Over time, their laughter stopped stinging the way it once had. The whispers, "He's poor," "Don't sit with him," "He smells like oil", turned into background noise. The hurt dulled into a quiet, constant ache that he learned to carry without showing it. Eventually, Edward stopped expecting kindness. He had come to understand his place in this so-called society, somewhere beneath everyone else, unseen and unworthy.

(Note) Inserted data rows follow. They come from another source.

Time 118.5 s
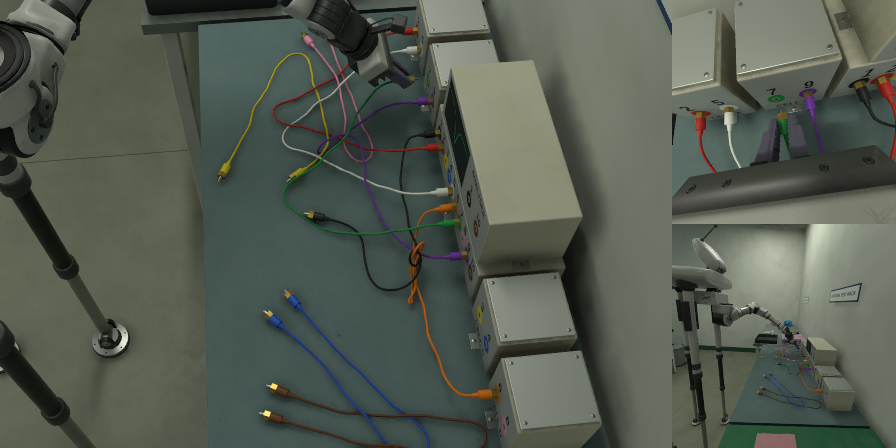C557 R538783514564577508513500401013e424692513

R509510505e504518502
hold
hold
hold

One afternoon, sitting alone under a half-dead tree, Edward watched a boy about his age unwrap a candy beside his father. The boy's laughter rang across the park, bright and free, while his father tousled his hair affectionately. The sight twisted something inside Edward's chest, not jealousy exactly, but hunger.
"I want that candy…" he murmured to himself, his voice small and trembling with something he didn't fully understand. "I want to know how it tastes…"
No one heard him. No one ever did.
Just then, a bright red ball rolled across the grass and stopped near his feet. Edward blinked, startled. For a fleeting moment, he imagined it was a chance, a reason for another child to speak to him, maybe even thank him. He picked it up carefully, brushing the dirt off its surface.
A group of boys ran toward him, their faces twisted with irritation. The one leading them, tall, dressed in a crisp white shirt, stopped in front of Edward, his expression sharp and condescending.
"How dare you touch my ball with your dirty hands!" the boy spat.
Before Edward could respond, the ball was yanked from his grasp. He looked down at his now-empty hands, the warmth of the ball replaced by the cold air and humiliation.
"S-sorry," he stammered softly, eyes fixed on the ground. "But my hands are clean… I just--"
The boy didn't let him finish. The slap came so fast that Edward barely saw it, a sharp crack that left his cheek burning. He staggered back, stunned, his small body trembling.
"Don't talk back," the boy sneered. "You're poor. Understand?"
The words fell heavy, final. Edward stood there, silent. His throat tightened, his eyes filled, but no tears fell. Around him, the other children laughed, their faces a blur of cruelty and privilege.
He said nothing, because there was no one to defend him, no father waiting nearby to take his side. Only silence, stretching wide and endless, like a shadow that would follow him for years to come.